Design of

NPTL Trace System


Version 0.3

2004/04/30


A set of ideas to add a tracing mechanism to the Native Posix Threads Library as a debugging facility.


Document Change Control

Change Summary

Version Number Date of Revision Document status
0.1 2004/03/29 First draft
0.2 2004/04/05 Draft
0.3 2004/04/30 Guidelines draft

Approvers

Reviewers (Candidates)

Table of Contents

Introduction

Currently it is only possible to observe and debug runtime execution of NPTL-based multithreaded programs by using gdb, or any debugging tool relying on breakpoints and static states reading. Dealing with multithreading, one might find such information irrelevant and rather get a trace of what happened during execution without interfering with normal execution.

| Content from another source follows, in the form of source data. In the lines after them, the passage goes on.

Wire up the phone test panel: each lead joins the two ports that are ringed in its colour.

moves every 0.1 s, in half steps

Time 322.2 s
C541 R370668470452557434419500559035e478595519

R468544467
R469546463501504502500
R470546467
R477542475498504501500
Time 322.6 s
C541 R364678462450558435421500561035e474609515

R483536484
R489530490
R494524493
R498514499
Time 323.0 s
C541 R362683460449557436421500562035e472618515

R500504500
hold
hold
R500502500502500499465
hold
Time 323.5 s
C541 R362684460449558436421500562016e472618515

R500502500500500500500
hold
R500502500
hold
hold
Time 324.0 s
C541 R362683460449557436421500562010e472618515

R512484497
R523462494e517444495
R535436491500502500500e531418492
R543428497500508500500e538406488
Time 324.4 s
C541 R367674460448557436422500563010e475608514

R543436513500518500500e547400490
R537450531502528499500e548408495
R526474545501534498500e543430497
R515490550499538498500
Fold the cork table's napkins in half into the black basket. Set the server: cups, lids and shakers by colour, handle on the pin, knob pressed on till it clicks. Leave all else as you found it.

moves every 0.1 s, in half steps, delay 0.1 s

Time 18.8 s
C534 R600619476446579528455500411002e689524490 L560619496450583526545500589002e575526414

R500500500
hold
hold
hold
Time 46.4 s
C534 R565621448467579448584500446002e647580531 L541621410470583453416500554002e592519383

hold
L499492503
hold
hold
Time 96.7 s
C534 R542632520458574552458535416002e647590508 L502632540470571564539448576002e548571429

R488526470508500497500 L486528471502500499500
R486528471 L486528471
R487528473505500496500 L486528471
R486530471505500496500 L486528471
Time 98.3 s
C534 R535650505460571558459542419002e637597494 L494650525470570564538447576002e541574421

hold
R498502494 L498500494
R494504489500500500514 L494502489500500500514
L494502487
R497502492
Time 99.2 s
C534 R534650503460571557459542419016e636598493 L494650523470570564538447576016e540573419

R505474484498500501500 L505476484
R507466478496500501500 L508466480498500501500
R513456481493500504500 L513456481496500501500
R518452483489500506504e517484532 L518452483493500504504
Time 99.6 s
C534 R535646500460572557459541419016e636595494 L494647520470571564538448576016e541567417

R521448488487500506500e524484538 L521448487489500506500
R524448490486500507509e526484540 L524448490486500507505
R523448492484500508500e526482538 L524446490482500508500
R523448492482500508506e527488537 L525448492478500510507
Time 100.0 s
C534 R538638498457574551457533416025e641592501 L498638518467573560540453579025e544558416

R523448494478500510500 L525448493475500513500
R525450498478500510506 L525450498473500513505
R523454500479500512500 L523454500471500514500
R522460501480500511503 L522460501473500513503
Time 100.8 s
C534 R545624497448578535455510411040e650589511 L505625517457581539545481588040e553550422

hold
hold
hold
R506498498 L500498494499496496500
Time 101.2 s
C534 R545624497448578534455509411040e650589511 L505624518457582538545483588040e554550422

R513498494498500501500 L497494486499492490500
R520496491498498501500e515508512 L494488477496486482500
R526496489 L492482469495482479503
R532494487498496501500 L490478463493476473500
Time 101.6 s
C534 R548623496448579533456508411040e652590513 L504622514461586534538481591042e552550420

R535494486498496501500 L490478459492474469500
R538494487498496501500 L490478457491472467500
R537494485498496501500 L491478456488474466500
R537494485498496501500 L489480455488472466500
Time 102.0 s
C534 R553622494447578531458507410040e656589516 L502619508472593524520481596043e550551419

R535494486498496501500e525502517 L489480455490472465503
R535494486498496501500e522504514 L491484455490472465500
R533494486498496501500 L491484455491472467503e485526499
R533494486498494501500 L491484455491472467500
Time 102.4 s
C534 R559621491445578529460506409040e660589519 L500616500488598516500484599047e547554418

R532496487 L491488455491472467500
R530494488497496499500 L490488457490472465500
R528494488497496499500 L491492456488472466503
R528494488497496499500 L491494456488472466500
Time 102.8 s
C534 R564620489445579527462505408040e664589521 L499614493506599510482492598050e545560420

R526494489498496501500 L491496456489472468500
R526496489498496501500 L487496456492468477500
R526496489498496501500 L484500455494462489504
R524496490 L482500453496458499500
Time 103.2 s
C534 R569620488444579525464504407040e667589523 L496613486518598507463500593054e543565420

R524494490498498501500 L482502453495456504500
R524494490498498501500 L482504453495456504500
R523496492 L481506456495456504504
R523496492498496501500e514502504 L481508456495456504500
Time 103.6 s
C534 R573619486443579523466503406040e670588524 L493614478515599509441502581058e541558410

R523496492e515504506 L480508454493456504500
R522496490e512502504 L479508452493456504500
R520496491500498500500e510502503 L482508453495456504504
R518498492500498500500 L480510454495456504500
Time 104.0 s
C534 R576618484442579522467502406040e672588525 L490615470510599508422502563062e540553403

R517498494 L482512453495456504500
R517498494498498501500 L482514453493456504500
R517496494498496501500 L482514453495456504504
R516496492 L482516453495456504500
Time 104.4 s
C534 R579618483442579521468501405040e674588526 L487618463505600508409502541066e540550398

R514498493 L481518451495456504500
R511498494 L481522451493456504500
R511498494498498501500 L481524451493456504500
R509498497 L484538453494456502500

It is of course possible to make a program trace itself, but one can't get feedback from NPTL internal synchronization mechanisms without modifying it.

This document attempts to describe ideas to add such tracing mechanism to the NPTL, from multithreaded programs as well as NPTL maintainers' point of view.

Inspiration

This document is inspired from other NPTL trace mechanisms proposals, trying to take every needs and wishes into account, but taking a few definitive decisions nevertheless. It is written in the hope to get comments and to become a design documentation before actually implementing the tracing system, as such a system seems actually wanted, being part of the official branch or as a patch.

Goals

Tracing the NPTL is relevant in case of a multithreaded program using it is malfunctioning, or when a developer wants to check whether threads behave and synchronize as expected. Therefore, traces should help checking threads concurrency, detecting unwanted behavior or common problems like deadlocks. Traces should also give information to track back the cause of problems that are detected. Finally traces should help checking whether the NPTL itself behaves as expected.

Requirements to achieve these goals are :

Proposed method

Three parts

There are three entities, three parts to study for building up a NPTL tracing system :

User's point of view

Needs

End-users willing to get an execution trace of their multithreaded programs should put in place :

Usage

When wanting to trace a multithreaded program by dynamically link it with a "trace-enabled" NPTL, the user should define an environment variable, which indicates the trace handler to use, optional parameters for it, trace verbosity, and possibly optional parameters for the NPTL tracing mechanism itself (only in prevision for future extensions.)

Traced events

It should be distinguishable if traces come from the NPTL, from the trace handler or from the traced program. Traces should indicate :

Example

A program could be traced with different kinds of handlers. For instance, a handler could :

The final output presentation and format will essentially depend on the trace handler that the user chose. However, the default handler we plan to develop will output the traces in a file. We plan to output in a format that can be read with LTT's standard visualizer, if possible. We keep in mind that LTT and this trace mechanism do not trace the same things and that visualizers do not necessarily need the same features (for instance we do not indicate which processor generated which event, and we are interested in viewing only events that deal with a given mutex.) The final decision will be taken once a few trace hooks are successfully inserted in NPTL code and a trace handler is able to output it in a trivial format.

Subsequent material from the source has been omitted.